Atmospheric Chemistry and Physics Discussions ◽

10.5194/acpd-4-1247-2004 ◽

2004 ◽

Vol 4 (1) ◽

pp. 1247-1268 ◽

Cited By ~ 1

Author(s):

L. P. Dyrud ◽

K. Denney ◽

S. Close ◽

M. Oppenheim ◽

L. Ray ◽

...

Keyword(s):

Plasma Physics ◽

Radar Data ◽

New Method ◽

Altitude Range ◽

Meteor Trail ◽

Radar Reflection ◽

Head Echo ◽

Meteor Trails ◽

Plasma Reflection ◽

Field Aligned Irregularities

Abstract. Understanding the global meteor flux at Earth requires the measurement of meteor velocities. While several radar methods exist for measuring meteor velocity, they may be biased by plasma reflection mechanisms. This paper presents a new method for deriving meteoroid velocity from the altitudinal extent of non-specular trails. This method employs our recent discoveries on meteor trail plasma instability. Dyrud et al. (2002) demonstrated that meteor trails are unstable over a limited altitude range, and that the precise altitudes of instability are dependent on the meteoroid velocity that generated the trail. Since meteor trail instability results in field aligned irregularities (FAI) that allow for radar reflection, non-specular trail observations may be used to derive velocity.

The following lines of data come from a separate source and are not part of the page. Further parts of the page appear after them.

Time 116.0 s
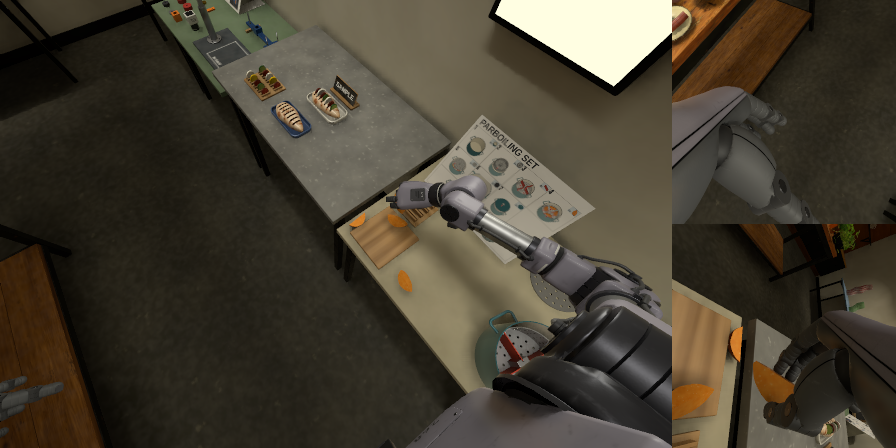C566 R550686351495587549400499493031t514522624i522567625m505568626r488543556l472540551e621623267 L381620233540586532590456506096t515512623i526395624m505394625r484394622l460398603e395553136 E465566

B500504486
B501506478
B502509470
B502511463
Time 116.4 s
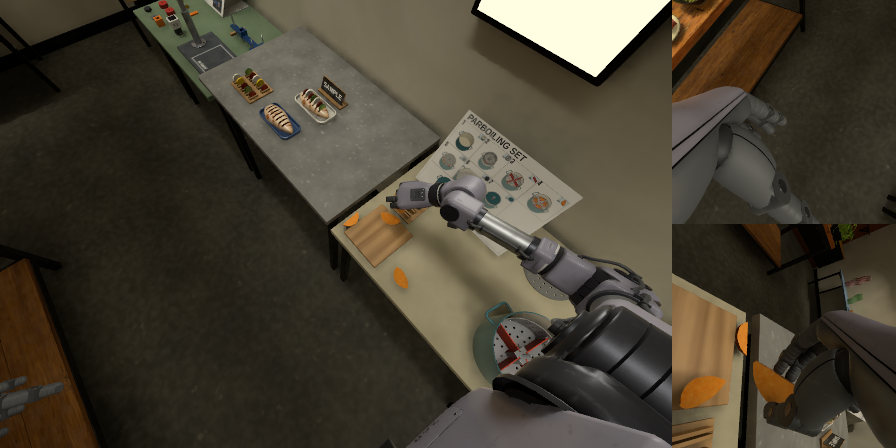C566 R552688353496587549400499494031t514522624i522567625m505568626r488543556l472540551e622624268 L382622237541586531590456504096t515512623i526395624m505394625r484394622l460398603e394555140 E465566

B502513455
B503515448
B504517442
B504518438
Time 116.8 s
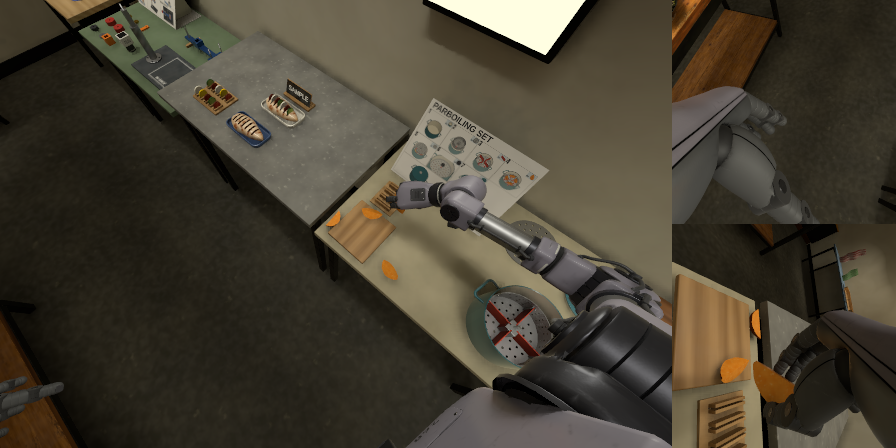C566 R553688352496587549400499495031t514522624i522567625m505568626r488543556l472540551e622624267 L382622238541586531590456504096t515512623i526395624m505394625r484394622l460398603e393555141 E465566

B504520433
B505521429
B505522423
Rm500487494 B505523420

We use ALTAIR radar data of combined head echos and non-specular trails to test non-specular trail derived velocity against head echo velocities. Meteor velocities derived from non-specular trail altitudinal width match to within 5 km/s when compared with head echo range rates from the same meteor. We apply this technique to Piura radar observations of hundreds of non-specular trails to produce histograms of occurrence of meteor velocity based solely on this non-specular trails width criterion. The results from this study show that the most probable velocity of meteors seen by the Piura radar is near 50 km/s which is comparable with modern head echo studies.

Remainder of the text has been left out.